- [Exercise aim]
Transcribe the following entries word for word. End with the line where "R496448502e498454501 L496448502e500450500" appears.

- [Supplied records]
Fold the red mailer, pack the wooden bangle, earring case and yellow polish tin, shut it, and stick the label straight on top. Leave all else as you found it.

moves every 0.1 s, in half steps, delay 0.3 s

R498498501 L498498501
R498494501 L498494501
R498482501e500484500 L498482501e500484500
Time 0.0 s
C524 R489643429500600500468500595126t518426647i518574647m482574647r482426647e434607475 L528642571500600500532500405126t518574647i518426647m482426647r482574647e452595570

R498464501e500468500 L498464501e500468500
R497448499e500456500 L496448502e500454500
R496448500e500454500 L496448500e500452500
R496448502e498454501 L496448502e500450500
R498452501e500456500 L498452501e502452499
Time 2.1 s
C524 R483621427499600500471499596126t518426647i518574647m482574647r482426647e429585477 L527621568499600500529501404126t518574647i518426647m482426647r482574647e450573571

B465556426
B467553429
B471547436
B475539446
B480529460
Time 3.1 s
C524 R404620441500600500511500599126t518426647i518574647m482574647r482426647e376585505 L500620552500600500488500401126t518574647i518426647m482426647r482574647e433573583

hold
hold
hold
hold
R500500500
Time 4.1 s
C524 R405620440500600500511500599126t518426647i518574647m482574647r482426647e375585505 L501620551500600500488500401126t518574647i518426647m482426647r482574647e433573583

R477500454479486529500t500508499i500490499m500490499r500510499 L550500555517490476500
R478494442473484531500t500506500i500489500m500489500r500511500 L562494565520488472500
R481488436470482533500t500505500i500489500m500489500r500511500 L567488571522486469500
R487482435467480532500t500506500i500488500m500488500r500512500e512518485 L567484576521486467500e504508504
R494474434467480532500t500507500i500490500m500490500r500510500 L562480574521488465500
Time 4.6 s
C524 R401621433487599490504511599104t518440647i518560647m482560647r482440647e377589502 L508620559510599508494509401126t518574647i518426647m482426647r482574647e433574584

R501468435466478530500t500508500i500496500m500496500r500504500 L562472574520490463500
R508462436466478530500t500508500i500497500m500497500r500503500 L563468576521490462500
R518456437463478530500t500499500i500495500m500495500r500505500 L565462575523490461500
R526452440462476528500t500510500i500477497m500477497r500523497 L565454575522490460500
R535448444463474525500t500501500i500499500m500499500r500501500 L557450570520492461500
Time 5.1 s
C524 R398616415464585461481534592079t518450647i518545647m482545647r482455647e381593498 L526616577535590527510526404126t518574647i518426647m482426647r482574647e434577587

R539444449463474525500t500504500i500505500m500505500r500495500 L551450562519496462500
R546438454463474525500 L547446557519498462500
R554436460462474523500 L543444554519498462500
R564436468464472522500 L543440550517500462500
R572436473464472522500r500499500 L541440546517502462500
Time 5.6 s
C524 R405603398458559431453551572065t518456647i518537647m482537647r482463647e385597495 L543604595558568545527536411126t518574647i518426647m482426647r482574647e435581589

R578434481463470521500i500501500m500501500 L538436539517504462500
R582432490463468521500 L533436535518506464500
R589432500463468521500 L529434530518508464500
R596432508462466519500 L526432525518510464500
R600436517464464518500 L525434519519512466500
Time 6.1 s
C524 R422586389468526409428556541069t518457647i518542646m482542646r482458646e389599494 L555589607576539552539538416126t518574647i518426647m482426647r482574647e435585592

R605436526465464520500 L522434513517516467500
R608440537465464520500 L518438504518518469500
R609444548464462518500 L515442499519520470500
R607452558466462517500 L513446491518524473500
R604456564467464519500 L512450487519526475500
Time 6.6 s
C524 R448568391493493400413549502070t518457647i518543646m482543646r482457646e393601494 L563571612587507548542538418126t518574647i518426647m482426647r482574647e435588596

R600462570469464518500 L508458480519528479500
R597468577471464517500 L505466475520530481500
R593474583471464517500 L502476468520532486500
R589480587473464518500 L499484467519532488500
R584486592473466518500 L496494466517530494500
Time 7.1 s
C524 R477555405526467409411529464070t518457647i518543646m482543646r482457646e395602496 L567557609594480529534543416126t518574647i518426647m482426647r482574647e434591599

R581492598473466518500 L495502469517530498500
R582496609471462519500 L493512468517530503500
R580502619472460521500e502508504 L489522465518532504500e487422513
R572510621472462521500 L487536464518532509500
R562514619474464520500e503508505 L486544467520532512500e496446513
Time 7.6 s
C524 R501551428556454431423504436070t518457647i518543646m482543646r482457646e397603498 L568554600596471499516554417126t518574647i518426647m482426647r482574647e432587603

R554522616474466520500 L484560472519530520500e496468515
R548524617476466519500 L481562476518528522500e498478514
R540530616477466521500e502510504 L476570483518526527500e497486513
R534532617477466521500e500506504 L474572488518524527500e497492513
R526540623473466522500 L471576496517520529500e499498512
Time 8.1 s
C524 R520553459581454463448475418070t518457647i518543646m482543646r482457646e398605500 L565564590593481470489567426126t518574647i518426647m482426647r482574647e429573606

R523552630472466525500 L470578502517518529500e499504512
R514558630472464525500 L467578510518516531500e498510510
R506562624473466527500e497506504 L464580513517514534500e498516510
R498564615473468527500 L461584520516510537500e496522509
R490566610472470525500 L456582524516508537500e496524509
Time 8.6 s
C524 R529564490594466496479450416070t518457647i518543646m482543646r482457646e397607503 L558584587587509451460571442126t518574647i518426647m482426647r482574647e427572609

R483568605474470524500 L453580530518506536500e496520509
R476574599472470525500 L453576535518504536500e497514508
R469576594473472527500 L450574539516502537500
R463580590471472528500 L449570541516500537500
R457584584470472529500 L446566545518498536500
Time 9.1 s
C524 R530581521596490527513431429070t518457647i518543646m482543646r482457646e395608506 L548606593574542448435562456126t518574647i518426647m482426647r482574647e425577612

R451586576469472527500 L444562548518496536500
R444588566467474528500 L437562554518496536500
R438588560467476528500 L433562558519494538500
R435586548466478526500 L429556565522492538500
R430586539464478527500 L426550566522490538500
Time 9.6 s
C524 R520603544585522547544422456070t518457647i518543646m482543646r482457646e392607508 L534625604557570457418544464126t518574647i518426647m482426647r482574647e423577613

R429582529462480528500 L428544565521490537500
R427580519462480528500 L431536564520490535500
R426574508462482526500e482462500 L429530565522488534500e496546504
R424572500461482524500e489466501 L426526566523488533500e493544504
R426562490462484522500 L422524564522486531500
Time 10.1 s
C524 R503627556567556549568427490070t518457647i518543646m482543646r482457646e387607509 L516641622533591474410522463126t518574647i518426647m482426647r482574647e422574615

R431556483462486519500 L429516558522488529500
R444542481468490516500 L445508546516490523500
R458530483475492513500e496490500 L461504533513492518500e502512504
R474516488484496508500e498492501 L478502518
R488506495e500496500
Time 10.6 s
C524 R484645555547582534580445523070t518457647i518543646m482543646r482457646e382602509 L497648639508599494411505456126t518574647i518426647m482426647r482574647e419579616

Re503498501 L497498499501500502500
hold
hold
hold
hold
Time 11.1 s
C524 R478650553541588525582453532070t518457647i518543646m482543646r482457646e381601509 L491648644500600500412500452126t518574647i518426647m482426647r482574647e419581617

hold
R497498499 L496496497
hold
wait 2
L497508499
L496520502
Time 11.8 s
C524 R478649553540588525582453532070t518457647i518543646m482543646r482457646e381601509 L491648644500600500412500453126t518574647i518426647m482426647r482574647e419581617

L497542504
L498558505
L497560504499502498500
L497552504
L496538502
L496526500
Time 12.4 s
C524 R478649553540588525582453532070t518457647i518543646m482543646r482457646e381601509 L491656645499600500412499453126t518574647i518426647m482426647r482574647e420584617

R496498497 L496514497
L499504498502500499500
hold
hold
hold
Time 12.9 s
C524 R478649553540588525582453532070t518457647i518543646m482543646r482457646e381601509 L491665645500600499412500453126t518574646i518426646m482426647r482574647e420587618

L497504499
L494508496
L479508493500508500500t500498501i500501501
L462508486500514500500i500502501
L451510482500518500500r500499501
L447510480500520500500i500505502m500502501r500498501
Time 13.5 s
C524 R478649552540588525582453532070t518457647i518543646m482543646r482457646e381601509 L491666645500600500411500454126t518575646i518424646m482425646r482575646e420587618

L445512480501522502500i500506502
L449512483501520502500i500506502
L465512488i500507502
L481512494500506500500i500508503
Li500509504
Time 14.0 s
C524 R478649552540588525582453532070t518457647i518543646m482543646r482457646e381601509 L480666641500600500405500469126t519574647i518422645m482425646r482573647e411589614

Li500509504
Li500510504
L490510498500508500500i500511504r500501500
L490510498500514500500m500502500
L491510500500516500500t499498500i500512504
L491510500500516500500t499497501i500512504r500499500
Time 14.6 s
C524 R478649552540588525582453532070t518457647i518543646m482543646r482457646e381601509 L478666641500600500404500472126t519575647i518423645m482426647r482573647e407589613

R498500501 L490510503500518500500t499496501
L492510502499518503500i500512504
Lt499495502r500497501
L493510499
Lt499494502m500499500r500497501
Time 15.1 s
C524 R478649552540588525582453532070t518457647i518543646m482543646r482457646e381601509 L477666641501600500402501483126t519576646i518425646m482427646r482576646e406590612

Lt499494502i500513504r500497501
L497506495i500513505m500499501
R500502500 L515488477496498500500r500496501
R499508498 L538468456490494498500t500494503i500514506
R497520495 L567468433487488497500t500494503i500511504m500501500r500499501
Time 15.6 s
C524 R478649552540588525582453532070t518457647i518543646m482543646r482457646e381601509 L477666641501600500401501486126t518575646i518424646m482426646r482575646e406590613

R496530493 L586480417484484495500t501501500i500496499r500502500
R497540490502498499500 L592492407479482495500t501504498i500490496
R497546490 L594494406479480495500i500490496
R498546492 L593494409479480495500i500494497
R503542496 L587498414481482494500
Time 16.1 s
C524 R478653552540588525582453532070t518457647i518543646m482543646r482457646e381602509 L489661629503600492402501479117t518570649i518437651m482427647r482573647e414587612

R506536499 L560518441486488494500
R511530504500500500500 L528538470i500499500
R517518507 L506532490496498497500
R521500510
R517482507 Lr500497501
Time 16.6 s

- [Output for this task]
Fold the red mailer, pack the wooden bangle, earring case and yellow polish tin, shut it, and stick the label straight on top. Leave all else as you found it.

moves every 0.1 s, in half steps, delay 0.3 s

R498498501 L498498501
R498494501 L498494501
R498482501e500484500 L498482501e500484500
Time 0.0 s
C524 R489643429500600500468500595126t518426647i518574647m482574647r482426647e434607475 L528642571500600500532500405126t518574647i518426647m482426647r482574647e452595570

R498464501e500468500 L498464501e500468500
R497448499e500456500 L496448502e500454500
R496448500e500454500 L496448500e500452500
R496448502e498454501 L496448502e500450500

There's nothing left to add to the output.